Blucerchiati avanti con Caputo, poi si scatena il colombiano c
he provoca l'autogol di Askildsen e sigla il gol del sorpasso.
Nel finale una perla dello sloveno chiude il match


Filippo Grimaldi

Chapeau, tutti in piedi: segna Ilicic. L’immagine-simbolo della serata del Ferraris (1-3) sta tutta nella magia di Ilicic che al 50’ della ripresa salta netto Yoshida e piazza un sinistro magico che vale l’1-3 finale. Atalanta che si aggancia con merito al treno delle grandi, con una prestazione importante (dopo il vantaggio di Caputo, l’autorete di Askildsen e il vantaggio di Zapata), che rimette a nudo i problemi di una Sampdoria che quest’anno non riesce proprio a trovare la giusta continuità.

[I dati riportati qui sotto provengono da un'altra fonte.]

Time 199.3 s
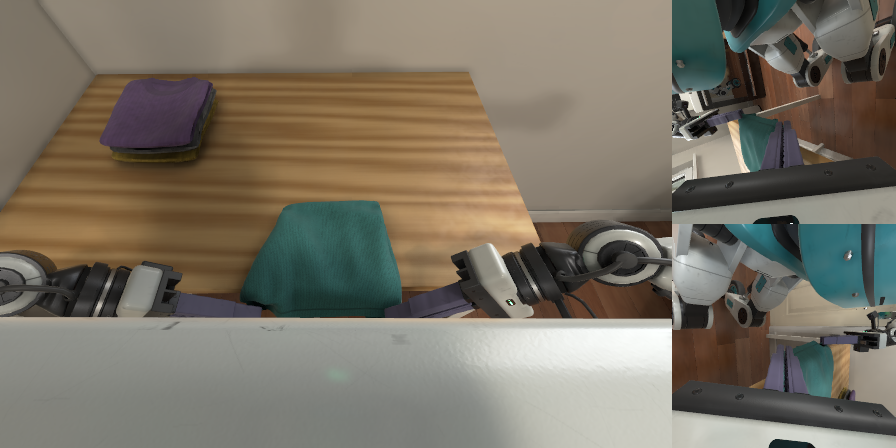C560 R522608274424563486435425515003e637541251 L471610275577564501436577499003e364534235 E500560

Vigore, furore. Ma anche idee maledettamente chiare, ritmi altissimi e capacità di coprire gli spazi in maniera sempre efficace, con ruoli spesso intercambiabili: con l’identikit tipico delle squadre di Gasperini (in tribuna perché squalificato), i nerazzurri strappano tre punti pesantissimi. Due squadre in emergenza (D’Aversa ha perso in extremis anche Augello a causa di problemi familiari e sostituito da Murru), ma la differenza alla fine sta nel valore globale delle due rose.

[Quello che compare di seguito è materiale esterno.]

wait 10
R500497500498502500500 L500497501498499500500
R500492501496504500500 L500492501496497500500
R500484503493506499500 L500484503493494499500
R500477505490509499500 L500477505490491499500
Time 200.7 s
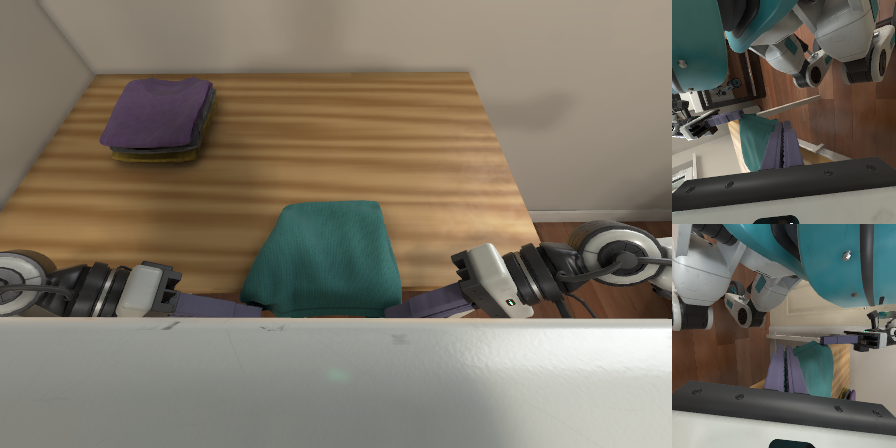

BOTTA E RISPOSTA — Avvio frizzante: al 4’ occasione d’oro per Zapata, a lungo mattatore della serata, un minuti dopo ci prova anche Maehle. Poi arrivano i fuochi d’artificio. Thorsby innesca alla perfezione Caputo che in contropiede controlla in corsa e batte Musso. Uno a zero. Ma l’Atalanta non si arrende, mette fisicità, corsa, pressing sul portatore di palla della Samp, e i blucerchiati soffrono. Malinovskyi si infila fra le linee, Candreva è in ritardo su Zappacosta, che serve Zapata, ma il tocco finale che taglia fuori Audero è di Askildsen (17’). La squadra di Gasperini non s’accontenta del pari e insiste. Murru perde una palla in uscita e ridà fiato alla spinta ospite: il solito Zappacosta serve Zapata, che anticipa il vano tentativo di Yoshida: 1-2 e qui la gara prende una direzione ben netta. Al 36’ grande pallone di Gabbiadini per Caputo, ma il pallonetto è impreciso e Musso è decisivo. Prima dell’intervallo c’è spazio per un’occasionissima di Malinovskyi, ma spara altissimo.

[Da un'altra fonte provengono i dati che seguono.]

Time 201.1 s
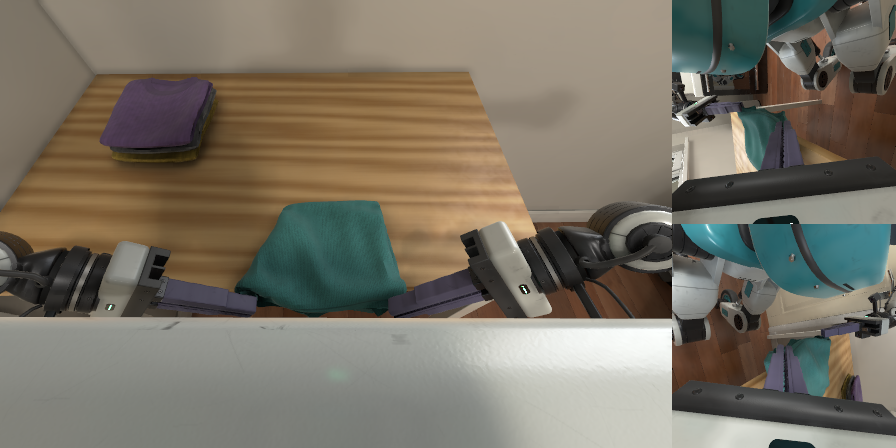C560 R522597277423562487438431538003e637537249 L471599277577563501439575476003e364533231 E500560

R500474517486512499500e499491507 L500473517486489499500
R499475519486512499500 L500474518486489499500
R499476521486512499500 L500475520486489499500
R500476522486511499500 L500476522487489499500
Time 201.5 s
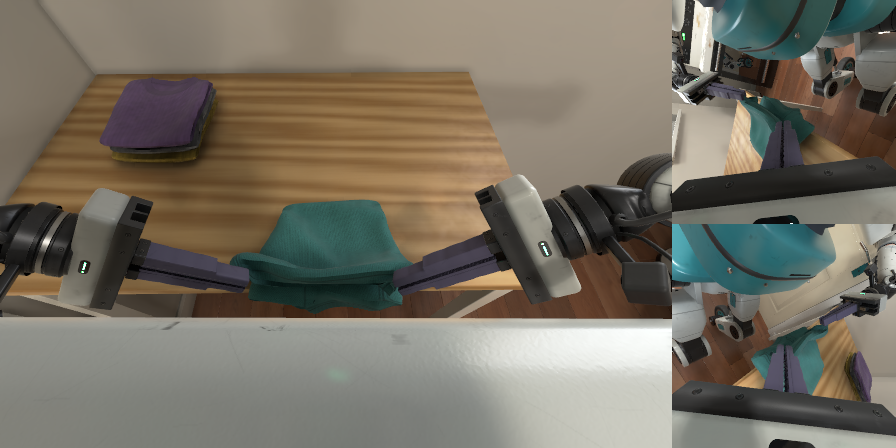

REAZIONE VANA — Gasperini sostituisce Palomino con Scalvini a inizio ripresa. La Samp ci prova: Caputo calcia a lato. D’Aversa alza Murru, sposta Candreva a destra, lascia Gabbiadini e Caputo come terminali alti. Gasp risponde con Pasalic per Ilicic. La Samp passa alla difesa a tre, ma tutte le soluzioni non danno esito, perché il fraseggio ospite, con i blucerchiati meno veementi del primo tempo, interrompe sul nascere tutti i tentativi dei padroni di casa di arrivare dalle parti di Musso. Quagliarella, subentrato a Gabbiadini, non punge. Ma lo spaccapartita è Ilicic al posto di Pasalic. Entra, accende la sfida, e dopo la palla dell’1-3 fallita sul colpo di testa di Zapata (36’) e un’altra buona occasione di Piccoli, lo sloveno s’inventa un gol da favola. Gara chiusa e tutta l’Atalanta va a far festa sotto il settore nerazzurro.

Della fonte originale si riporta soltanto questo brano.